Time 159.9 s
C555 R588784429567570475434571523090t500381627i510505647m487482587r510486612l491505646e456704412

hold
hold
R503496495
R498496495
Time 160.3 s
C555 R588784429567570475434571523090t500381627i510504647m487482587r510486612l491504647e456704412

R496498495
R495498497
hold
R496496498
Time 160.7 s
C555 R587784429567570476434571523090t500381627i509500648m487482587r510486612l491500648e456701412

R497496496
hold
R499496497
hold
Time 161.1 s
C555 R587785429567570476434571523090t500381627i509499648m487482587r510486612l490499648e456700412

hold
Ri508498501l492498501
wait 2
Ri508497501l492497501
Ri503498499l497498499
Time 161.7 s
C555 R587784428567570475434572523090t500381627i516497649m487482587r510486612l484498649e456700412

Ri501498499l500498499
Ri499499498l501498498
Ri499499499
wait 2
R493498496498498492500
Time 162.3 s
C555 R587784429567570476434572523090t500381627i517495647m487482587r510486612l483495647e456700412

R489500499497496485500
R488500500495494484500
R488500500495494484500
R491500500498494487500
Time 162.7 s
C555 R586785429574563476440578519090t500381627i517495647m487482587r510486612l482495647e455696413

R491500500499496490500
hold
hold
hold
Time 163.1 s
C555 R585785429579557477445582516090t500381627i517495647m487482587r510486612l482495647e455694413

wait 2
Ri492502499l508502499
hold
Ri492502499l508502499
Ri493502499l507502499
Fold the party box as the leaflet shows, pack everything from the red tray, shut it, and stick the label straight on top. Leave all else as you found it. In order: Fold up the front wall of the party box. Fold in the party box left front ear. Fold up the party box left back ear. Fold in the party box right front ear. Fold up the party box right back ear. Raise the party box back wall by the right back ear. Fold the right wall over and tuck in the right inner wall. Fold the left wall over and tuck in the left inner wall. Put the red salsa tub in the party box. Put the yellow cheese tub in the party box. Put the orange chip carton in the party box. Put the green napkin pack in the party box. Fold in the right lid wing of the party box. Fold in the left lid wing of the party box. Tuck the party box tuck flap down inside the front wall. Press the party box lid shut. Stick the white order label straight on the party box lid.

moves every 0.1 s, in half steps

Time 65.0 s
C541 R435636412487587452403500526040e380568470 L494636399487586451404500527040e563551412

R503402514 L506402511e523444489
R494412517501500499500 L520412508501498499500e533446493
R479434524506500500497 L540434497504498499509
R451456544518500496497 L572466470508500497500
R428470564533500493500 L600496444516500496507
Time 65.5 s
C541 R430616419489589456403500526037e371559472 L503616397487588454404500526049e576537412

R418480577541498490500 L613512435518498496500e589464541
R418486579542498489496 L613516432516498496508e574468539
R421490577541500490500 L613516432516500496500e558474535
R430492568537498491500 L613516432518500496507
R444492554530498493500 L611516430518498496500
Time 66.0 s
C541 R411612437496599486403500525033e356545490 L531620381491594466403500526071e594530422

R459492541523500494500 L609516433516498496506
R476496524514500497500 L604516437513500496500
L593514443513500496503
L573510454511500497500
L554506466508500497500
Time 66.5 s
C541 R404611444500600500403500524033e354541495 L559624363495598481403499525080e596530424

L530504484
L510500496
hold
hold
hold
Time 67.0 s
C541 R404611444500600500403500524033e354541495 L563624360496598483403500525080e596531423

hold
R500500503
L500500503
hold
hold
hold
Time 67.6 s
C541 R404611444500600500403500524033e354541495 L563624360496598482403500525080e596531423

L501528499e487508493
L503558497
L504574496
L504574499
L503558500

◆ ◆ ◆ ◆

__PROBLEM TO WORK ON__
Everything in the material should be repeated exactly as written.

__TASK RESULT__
Time 159.9 s
C555 R588784429567570475434571523090t500381627i510505647m487482587r510486612l491505646e456704412

hold
hold
R503496495
R498496495
Time 160.3 s
C555 R588784429567570475434571523090t500381627i510504647m487482587r510486612l491504647e456704412

R496498495
R495498497
hold
R496496498
Time 160.7 s
C555 R587784429567570476434571523090t500381627i509500648m487482587r510486612l491500648e456701412

R497496496
hold
R499496497
hold
Time 161.1 s
C555 R587785429567570476434571523090t500381627i509499648m487482587r510486612l490499648e456700412

hold
Ri508498501l492498501
wait 2
Ri508497501l492497501
Ri503498499l497498499
Time 161.7 s
C555 R587784428567570475434572523090t500381627i516497649m487482587r510486612l484498649e456700412

Ri501498499l500498499
Ri499499498l501498498
Ri499499499
wait 2
R493498496498498492500
Time 162.3 s
C555 R587784429567570476434572523090t500381627i517495647m487482587r510486612l483495647e456700412

R489500499497496485500
R488500500495494484500
R488500500495494484500
R491500500498494487500
Time 162.7 s
C555 R586785429574563476440578519090t500381627i517495647m487482587r510486612l482495647e455696413

R491500500499496490500
hold
hold
hold
Time 163.1 s
C555 R585785429579557477445582516090t500381627i517495647m487482587r510486612l482495647e455694413

wait 2
Ri492502499l508502499
hold
Ri492502499l508502499
Ri493502499l507502499
Fold the party box as the leaflet shows, pack everything from the red tray, shut it, and stick the label straight on top. Leave all else as you found it. In order: Fold up the front wall of the party box. Fold in the party box left front ear. Fold up the party box left back ear. Fold in the party box right front ear. Fold up the party box right back ear. Raise the party box back wall by the right back ear. Fold the right wall over and tuck in the right inner wall. Fold the left wall over and tuck in the left inner wall. Put the red salsa tub in the party box. Put the yellow cheese tub in the party box. Put the orange chip carton in the party box. Put the green napkin pack in the party box. Fold in the right lid wing of the party box. Fold in the left lid wing of the party box. Tuck the party box tuck flap down inside the front wall. Press the party box lid shut. Stick the white order label straight on the party box lid.

moves every 0.1 s, in half steps

Time 65.0 s
C541 R435636412487587452403500526040e380568470 L494636399487586451404500527040e563551412

R503402514 L506402511e523444489
R494412517501500499500 L520412508501498499500e533446493
R479434524506500500497 L540434497504498499509
R451456544518500496497 L572466470508500497500
R428470564533500493500 L600496444516500496507
Time 65.5 s
C541 R430616419489589456403500526037e371559472 L503616397487588454404500526049e576537412

R418480577541498490500 L613512435518498496500e589464541
R418486579542498489496 L613516432516498496508e574468539
R421490577541500490500 L613516432516500496500e558474535
R430492568537498491500 L613516432518500496507
R444492554530498493500 L611516430518498496500
Time 66.0 s
C541 R411612437496599486403500525033e356545490 L531620381491594466403500526071e594530422

R459492541523500494500 L609516433516498496506
R476496524514500497500 L604516437513500496500
L593514443513500496503
L573510454511500497500
L554506466508500497500
Time 66.5 s
C541 R404611444500600500403500524033e354541495 L559624363495598481403499525080e596530424

L530504484
L510500496
hold
hold
hold
Time 67.0 s
C541 R404611444500600500403500524033e354541495 L563624360496598483403500525080e596531423

hold
R500500503
L500500503
hold
hold
hold
Time 67.6 s
C541 R404611444500600500403500524033e354541495 L563624360496598482403500525080e596531423

L501528499e487508493
L503558497
L504574496
L504574499
L503558500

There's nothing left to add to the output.